The program /usr/bin/perl, above, is not stored on disk with its name perl; it is stored somewhere else, under inode number 266327. Unix/Linux directories are what map file system names (e.g. perl) to inode numbers (e.g. 266327). In the example above, you can see that file /usr/bin/perl is really inode number 266327 (and that another name perl5.14.2 leads to the same inode!). When you access the perl program, the system finds the perl name in a directory, paired with the inode number 266327 that holds the actual data, and then the system has to go elsewhere on disk to that inode number to access the data for the perl program. File data is stored under inode numbers, not under names.

Every file has its name entered in a directory and is assigned a unique inode number. Each file name can be mapped to only one single inode number, but one inode number may have many names (as is the case with perl, above).

Inode numbers are specific to a file system inside a disk partition. Every file on a file system (in that partition) has a unique inode number. Numbering is done separately for each file system, so different disk partitions may have file system objects with the same inode numbers.
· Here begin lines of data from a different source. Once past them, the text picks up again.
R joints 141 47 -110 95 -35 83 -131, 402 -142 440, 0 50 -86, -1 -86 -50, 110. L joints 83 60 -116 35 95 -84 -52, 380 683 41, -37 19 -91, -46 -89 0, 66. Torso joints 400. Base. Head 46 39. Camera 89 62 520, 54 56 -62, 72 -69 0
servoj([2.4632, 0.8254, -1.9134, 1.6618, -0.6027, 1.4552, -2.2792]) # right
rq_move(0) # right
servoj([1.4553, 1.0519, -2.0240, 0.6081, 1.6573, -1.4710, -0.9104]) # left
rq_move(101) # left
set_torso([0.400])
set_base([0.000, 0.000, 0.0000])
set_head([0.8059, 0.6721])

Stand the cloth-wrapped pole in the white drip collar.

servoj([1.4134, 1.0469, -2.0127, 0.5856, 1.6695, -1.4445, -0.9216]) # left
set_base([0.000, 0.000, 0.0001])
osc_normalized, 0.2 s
Every Linux file system is created new with a large set of available inodes. You can list the free inodes using df -i. Older types of file systems can never make more inodes, even if there is lots of disk space available; when all the inodes are used up, the file system can create no more files until some files are deleted to free some inodes.

2 File System Diagrams

Most diagrams showing file systems and links in Unix texts are wrong and range from confusing to seriously misleading. Here’s the truth, complete with an ASCII-art file system diagram below.
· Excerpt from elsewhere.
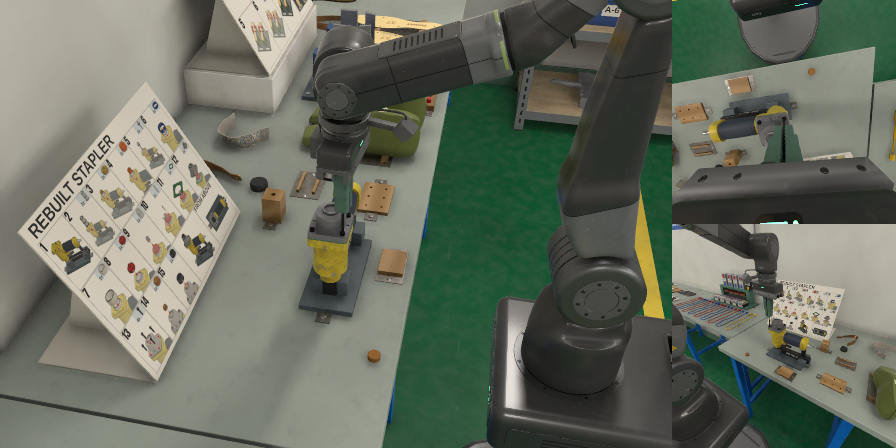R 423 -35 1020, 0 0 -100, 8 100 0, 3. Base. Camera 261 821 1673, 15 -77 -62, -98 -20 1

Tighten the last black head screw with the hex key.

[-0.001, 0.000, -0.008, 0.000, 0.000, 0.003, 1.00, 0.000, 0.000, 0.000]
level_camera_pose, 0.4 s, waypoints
Names for inodes (names for files, directories, devices, etc.) are stored on disk in directories. Only the names and the associated inode numbers are stored in the directory; the actual disk space for whatever data is being named is stored in the inode, not in the directory. The names and numbers are kept in the directory; the names are not kept with the data.

In the directory, beside each name, is the index number (inode number) indicating where to find the disk space used to actually store the thing being named. You can see this name-inode pairing using ls -i:

$ ls -i /usr/bin/perl*
266327 /usr/bin/perl        266329 /usr/bin/perldoc.stub
266327 /usr/bin/perl5.14.2  266330 /usr/bin/perlivp
266331 /usr/bin/perlbug     266331 /usr/bin/perlthanks
266328 /usr/bin/perldoc

The crucial thing to know is that the names and the actual storage for the things being named are in separate places. Most texts make the error of writing Unix file system diagrams that put the names right on the things that are being named. That is misleading and the cause of many misunderstandings about Unix/Linux files and directories. Names exist one level above (separate from) the items that they name:

WRONG - names on things      RIGHT - names above things
=======================      ==========================
                                                      
    R O O T            --->         [etc,bin,home]   <-- ROOT directory
   /   |   \                         /    |      \
etc   bin   home       --->  [passwd]  [ls,rm]  [abcd0001]
 |   /   \    \                 |      /    \       |
 |  ls   rm  abcd0001  --->     |  <data>  <data>  [.bashrc]
 |               |              |                   |
passwd       .bashrc   --->  <data>                <data>

Directories are lists of names and numbers, as shown by the square-bracketed lists in the diagram on the right, above. (The actual inode numbers are omitted from this small diagram.) The name of each thing (file, directory, special file, etc.) is kept in a directory, separate from the storage space for the thing it names. This allows inodes to have multiple names and names in multiple directories; all the names can refer to the same storage space by using the same inode number.

In the correct diagram on the right, the directories give names to the objects below them in the tree. The top directory on the right is the ROOT directory inode, containing the list of names etc, bin, and home (and others). Because there is no name level above the ROOT directory to give it a name, the ROOT directory has no name!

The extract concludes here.